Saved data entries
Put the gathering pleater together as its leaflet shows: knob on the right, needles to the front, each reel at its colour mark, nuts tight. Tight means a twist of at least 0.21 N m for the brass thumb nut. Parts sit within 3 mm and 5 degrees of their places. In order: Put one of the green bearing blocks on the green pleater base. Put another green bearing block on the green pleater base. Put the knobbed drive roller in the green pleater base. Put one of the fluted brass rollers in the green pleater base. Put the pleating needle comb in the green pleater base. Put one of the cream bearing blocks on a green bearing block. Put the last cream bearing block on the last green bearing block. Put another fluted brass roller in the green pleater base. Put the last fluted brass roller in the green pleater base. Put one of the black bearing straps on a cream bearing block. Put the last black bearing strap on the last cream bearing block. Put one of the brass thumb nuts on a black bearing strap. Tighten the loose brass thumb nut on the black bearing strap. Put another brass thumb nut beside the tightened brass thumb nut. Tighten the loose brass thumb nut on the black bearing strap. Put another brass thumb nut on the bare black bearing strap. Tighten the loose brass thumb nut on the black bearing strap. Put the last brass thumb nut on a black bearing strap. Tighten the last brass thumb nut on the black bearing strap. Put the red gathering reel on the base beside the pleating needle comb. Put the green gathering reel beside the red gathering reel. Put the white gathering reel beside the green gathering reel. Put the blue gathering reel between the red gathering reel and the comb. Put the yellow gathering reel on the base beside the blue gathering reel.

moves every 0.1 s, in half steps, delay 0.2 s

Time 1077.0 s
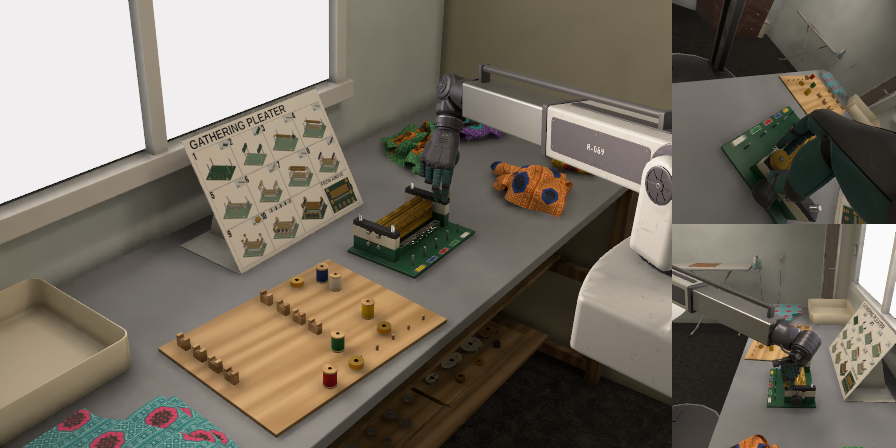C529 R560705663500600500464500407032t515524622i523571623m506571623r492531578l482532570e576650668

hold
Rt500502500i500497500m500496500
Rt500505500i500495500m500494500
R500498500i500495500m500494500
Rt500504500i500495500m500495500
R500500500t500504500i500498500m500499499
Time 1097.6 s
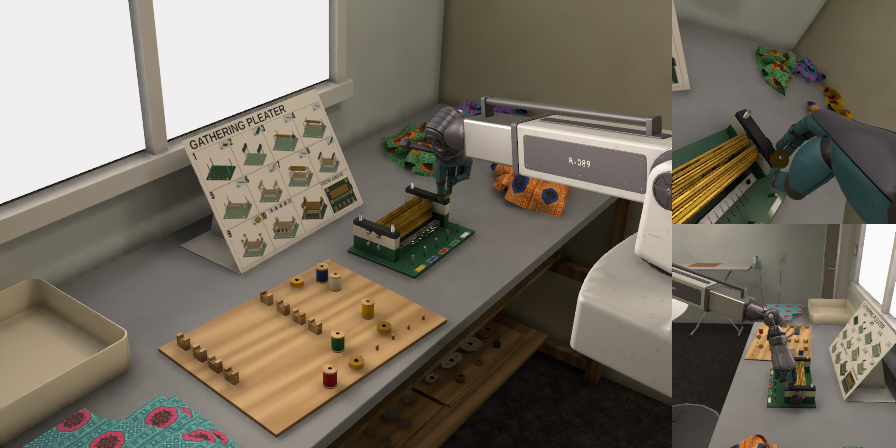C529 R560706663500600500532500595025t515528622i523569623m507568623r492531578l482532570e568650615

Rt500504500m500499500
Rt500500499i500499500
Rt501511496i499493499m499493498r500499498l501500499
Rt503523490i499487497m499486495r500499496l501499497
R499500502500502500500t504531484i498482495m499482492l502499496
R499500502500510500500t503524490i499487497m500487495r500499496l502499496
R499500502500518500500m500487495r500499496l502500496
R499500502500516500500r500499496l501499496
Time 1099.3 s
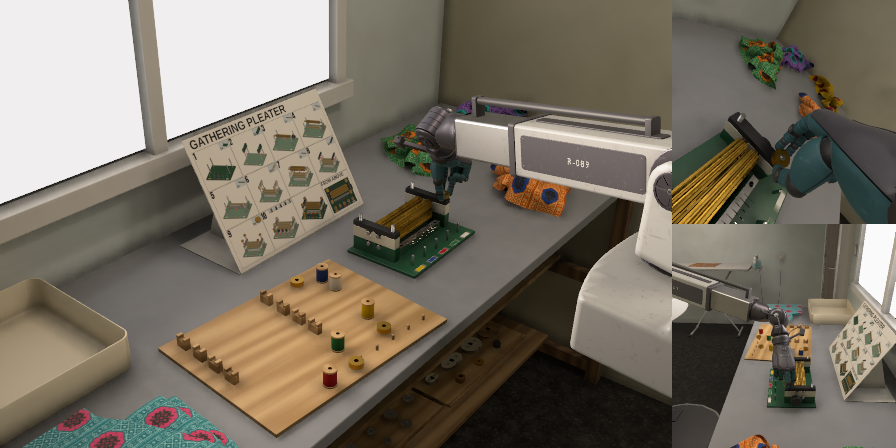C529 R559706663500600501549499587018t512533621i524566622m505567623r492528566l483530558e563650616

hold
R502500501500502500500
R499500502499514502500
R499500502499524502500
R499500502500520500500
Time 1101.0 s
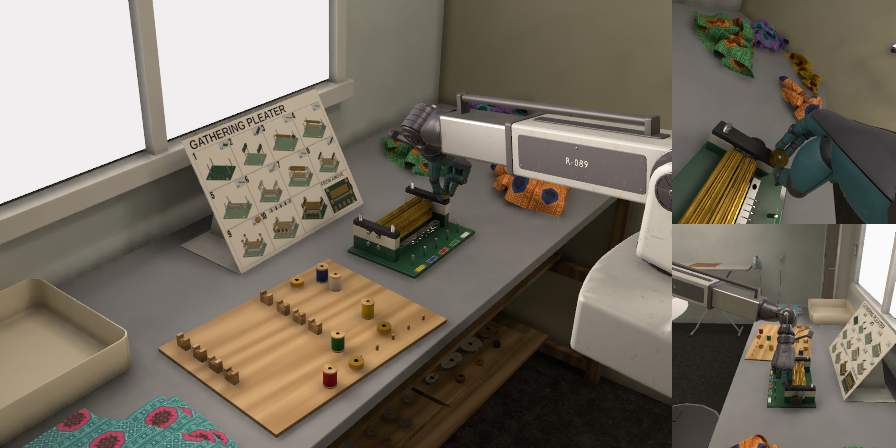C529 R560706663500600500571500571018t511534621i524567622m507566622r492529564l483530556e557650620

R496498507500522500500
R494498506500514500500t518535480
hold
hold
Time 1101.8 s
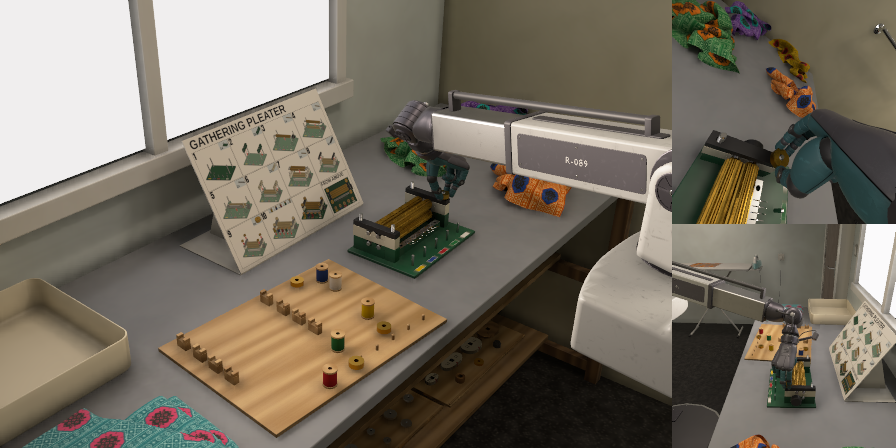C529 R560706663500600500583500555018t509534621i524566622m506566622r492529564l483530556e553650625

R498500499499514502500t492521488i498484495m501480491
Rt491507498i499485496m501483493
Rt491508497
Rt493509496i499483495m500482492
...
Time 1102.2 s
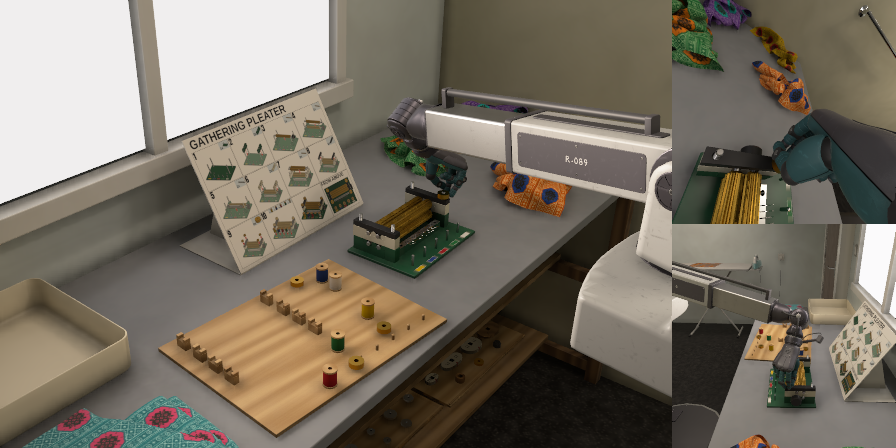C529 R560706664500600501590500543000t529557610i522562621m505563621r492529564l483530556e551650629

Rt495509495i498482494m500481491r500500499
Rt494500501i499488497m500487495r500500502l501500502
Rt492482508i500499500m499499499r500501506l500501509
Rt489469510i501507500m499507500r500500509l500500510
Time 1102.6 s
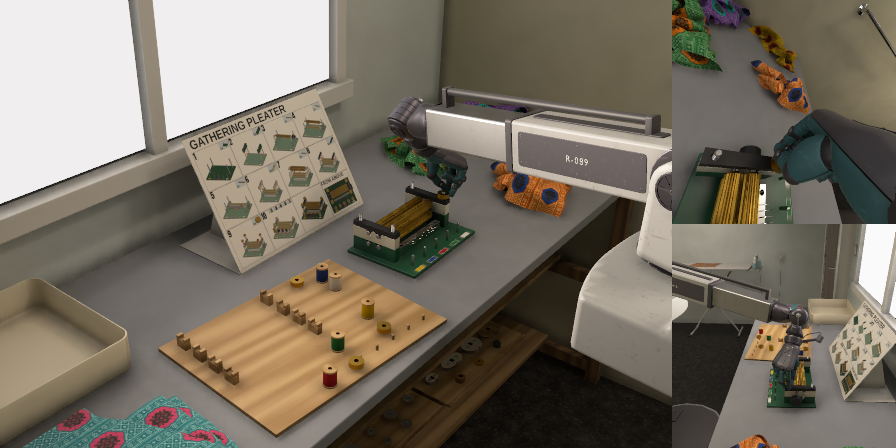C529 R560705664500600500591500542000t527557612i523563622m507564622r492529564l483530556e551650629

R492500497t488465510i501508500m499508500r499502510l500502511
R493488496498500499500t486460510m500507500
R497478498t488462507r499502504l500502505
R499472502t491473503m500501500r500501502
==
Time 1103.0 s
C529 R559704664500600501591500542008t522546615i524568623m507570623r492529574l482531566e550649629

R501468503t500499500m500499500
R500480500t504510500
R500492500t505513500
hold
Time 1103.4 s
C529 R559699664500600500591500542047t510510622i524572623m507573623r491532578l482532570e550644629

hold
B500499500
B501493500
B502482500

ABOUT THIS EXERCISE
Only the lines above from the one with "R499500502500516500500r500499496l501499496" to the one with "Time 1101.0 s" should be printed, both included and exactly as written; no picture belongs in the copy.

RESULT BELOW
R499500502500516500500r500499496l501499496
Time 1099.3 s
C529 R559706663500600501549499587018t512533621i524566622m505567623r492528566l483530558e563650616

hold
R502500501500502500500
R499500502499514502500
R499500502499524502500
R499500502500520500500
Time 1101.0 s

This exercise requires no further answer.